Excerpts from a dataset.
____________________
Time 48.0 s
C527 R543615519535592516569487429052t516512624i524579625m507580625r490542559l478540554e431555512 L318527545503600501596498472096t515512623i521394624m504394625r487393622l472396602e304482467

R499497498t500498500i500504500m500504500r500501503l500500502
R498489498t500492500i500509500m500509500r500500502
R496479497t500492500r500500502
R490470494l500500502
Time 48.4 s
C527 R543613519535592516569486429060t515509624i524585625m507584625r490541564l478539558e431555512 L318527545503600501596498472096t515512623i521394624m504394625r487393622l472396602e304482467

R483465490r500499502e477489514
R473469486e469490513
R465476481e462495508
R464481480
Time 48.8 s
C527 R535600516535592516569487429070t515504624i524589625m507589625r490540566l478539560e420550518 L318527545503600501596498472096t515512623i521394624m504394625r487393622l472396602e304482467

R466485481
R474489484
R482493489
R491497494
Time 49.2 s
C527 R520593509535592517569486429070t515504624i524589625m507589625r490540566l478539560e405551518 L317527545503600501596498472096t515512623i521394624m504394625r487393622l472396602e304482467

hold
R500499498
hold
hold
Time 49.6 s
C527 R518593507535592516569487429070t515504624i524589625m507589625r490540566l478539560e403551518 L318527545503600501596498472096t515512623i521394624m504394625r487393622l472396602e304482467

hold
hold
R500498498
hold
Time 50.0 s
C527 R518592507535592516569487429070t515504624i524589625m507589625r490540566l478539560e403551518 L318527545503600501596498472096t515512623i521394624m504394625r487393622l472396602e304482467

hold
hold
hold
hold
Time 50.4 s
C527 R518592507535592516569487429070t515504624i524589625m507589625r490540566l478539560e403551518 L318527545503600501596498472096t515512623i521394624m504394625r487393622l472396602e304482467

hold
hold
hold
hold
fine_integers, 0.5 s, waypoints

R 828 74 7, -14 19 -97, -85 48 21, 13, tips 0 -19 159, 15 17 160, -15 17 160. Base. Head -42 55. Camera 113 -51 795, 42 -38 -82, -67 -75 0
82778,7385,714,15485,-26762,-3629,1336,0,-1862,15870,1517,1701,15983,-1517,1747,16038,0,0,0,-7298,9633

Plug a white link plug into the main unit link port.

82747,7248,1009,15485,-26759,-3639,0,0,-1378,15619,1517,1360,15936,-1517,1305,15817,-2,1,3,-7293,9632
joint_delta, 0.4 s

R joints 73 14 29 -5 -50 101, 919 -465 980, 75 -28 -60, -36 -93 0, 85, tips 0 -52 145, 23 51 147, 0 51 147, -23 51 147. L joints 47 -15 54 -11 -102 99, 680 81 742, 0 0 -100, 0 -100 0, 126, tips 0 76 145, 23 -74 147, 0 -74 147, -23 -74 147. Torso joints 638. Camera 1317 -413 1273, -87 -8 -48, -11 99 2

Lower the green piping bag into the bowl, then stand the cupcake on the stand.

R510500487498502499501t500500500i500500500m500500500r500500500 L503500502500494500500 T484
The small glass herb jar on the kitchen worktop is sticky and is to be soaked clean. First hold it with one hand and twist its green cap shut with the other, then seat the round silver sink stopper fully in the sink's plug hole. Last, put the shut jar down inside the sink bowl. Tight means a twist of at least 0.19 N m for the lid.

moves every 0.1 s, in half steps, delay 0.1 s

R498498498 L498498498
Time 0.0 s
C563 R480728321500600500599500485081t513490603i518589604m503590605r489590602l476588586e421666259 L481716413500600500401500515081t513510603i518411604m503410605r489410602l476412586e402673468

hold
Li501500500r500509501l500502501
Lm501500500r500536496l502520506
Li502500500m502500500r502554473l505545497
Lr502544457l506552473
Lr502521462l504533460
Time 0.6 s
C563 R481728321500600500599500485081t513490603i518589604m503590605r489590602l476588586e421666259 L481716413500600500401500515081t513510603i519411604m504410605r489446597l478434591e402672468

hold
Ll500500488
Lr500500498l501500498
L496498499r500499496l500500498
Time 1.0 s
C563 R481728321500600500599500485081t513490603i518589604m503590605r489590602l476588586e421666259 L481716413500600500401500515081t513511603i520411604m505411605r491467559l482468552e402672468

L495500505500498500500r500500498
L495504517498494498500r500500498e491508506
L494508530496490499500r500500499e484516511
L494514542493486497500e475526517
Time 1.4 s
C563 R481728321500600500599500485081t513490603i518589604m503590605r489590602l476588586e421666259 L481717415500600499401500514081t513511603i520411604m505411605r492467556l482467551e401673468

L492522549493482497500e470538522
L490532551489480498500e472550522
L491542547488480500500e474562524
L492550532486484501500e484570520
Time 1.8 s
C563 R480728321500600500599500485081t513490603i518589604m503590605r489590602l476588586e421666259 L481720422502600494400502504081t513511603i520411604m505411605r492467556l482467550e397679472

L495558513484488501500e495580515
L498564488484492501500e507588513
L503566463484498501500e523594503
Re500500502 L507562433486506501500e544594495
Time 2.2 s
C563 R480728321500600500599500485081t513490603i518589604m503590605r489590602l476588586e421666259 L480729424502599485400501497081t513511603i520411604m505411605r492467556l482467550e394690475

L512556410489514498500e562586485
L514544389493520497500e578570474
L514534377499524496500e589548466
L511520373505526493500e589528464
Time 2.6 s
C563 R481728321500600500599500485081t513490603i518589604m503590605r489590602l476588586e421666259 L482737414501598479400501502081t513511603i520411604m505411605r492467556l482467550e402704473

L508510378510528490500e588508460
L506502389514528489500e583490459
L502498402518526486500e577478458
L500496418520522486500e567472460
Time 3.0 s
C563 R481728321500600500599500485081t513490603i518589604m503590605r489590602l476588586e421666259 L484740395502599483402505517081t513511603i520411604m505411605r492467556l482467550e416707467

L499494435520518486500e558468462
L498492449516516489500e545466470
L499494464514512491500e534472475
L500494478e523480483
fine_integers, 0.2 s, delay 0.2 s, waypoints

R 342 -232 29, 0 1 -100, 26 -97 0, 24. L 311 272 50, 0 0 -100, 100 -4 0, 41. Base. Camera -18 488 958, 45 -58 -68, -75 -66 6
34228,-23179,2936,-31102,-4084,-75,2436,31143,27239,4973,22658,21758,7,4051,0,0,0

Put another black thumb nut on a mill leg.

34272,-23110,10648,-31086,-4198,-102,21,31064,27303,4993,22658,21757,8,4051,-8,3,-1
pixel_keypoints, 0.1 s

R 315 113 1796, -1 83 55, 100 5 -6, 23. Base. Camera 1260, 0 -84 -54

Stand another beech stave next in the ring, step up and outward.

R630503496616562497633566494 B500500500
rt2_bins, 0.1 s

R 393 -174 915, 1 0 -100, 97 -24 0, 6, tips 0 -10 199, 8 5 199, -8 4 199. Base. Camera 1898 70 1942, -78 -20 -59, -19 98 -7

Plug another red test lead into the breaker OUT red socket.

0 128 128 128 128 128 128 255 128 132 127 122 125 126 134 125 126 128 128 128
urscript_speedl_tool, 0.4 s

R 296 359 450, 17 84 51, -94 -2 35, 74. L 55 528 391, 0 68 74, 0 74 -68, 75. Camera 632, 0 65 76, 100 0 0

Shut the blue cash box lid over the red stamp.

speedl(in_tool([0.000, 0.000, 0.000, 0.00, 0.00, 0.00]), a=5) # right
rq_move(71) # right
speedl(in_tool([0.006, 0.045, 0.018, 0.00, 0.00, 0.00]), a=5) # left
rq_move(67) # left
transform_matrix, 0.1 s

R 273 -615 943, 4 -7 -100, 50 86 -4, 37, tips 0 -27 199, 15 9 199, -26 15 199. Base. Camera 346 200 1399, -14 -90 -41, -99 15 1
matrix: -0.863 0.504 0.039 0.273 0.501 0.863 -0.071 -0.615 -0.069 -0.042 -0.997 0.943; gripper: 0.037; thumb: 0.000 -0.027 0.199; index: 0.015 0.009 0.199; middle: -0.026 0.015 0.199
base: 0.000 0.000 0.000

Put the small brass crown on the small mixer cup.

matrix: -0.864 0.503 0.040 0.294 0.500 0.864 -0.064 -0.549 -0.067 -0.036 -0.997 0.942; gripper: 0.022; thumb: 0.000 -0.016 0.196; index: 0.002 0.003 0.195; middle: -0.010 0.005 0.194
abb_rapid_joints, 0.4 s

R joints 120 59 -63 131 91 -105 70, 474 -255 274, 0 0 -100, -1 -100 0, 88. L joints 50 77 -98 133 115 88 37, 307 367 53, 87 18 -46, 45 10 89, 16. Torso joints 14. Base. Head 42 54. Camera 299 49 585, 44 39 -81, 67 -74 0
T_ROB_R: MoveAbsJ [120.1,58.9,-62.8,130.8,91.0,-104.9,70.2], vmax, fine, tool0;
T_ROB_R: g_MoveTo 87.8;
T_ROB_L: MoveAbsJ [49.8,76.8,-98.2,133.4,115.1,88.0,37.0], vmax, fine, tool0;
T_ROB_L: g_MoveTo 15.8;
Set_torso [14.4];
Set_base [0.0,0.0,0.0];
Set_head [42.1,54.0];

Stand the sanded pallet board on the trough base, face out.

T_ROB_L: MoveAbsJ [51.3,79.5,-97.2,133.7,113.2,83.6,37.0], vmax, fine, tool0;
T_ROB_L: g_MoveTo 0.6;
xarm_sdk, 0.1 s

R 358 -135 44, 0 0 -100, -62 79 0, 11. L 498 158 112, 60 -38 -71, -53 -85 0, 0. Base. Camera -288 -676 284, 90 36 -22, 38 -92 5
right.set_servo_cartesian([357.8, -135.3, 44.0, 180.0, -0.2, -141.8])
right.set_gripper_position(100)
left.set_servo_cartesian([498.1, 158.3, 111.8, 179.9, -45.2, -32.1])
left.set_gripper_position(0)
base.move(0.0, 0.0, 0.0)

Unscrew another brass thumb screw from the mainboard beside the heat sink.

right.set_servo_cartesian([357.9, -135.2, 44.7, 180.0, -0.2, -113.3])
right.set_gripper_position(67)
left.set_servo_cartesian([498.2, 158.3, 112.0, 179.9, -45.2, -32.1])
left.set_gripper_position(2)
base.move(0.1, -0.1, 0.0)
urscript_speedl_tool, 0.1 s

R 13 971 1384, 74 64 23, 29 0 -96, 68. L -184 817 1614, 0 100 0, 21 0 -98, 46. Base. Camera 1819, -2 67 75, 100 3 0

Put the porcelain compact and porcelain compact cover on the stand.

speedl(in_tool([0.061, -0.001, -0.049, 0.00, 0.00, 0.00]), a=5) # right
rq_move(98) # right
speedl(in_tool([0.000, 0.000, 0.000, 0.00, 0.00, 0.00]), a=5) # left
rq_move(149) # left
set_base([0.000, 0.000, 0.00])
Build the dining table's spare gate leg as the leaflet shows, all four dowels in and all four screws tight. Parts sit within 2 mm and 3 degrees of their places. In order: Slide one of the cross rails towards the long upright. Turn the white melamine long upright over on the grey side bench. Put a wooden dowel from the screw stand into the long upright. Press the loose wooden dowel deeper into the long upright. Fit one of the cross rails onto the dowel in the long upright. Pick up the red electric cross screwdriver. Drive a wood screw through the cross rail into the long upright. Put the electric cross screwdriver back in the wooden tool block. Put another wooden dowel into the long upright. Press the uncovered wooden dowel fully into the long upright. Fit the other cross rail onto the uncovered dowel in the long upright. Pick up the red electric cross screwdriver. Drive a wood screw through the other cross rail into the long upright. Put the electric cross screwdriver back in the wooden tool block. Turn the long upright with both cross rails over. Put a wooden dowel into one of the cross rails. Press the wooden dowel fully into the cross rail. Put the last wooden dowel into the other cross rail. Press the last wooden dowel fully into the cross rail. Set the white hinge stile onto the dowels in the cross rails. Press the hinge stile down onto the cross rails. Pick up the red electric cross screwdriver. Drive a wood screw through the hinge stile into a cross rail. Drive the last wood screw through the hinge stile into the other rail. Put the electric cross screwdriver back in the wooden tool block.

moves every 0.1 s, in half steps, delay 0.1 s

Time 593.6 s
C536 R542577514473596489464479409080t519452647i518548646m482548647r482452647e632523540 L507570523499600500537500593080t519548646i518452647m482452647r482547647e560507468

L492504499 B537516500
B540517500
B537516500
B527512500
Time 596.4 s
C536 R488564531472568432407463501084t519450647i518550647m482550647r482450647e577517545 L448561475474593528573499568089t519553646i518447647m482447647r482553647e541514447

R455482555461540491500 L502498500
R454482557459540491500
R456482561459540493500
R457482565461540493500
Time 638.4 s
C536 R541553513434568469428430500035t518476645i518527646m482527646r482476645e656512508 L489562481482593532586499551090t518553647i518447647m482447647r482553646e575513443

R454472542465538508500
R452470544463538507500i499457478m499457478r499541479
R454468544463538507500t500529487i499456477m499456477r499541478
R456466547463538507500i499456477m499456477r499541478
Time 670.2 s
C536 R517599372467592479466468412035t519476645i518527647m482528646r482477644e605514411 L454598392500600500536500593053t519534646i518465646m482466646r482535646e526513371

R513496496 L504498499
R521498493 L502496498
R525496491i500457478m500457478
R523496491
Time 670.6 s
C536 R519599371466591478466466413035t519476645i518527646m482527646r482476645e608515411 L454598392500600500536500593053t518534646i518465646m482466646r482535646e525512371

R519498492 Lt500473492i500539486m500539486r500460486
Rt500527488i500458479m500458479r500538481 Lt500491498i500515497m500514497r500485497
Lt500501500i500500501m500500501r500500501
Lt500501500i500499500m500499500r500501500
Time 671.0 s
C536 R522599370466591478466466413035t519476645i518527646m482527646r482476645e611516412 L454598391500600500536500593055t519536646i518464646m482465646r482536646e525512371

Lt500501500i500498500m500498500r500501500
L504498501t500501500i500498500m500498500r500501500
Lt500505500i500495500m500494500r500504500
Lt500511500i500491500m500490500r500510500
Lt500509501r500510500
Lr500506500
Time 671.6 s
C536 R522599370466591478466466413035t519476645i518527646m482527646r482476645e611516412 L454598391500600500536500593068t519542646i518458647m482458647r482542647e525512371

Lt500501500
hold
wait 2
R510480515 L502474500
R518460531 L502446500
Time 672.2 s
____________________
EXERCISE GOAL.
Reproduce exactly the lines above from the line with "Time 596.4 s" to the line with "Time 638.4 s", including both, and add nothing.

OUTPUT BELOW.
Time 596.4 s
C536 R488564531472568432407463501084t519450647i518550647m482550647r482450647e577517545 L448561475474593528573499568089t519553646i518447647m482447647r482553647e541514447

R455482555461540491500 L502498500
R454482557459540491500
R456482561459540493500
R457482565461540493500
Time 638.4 s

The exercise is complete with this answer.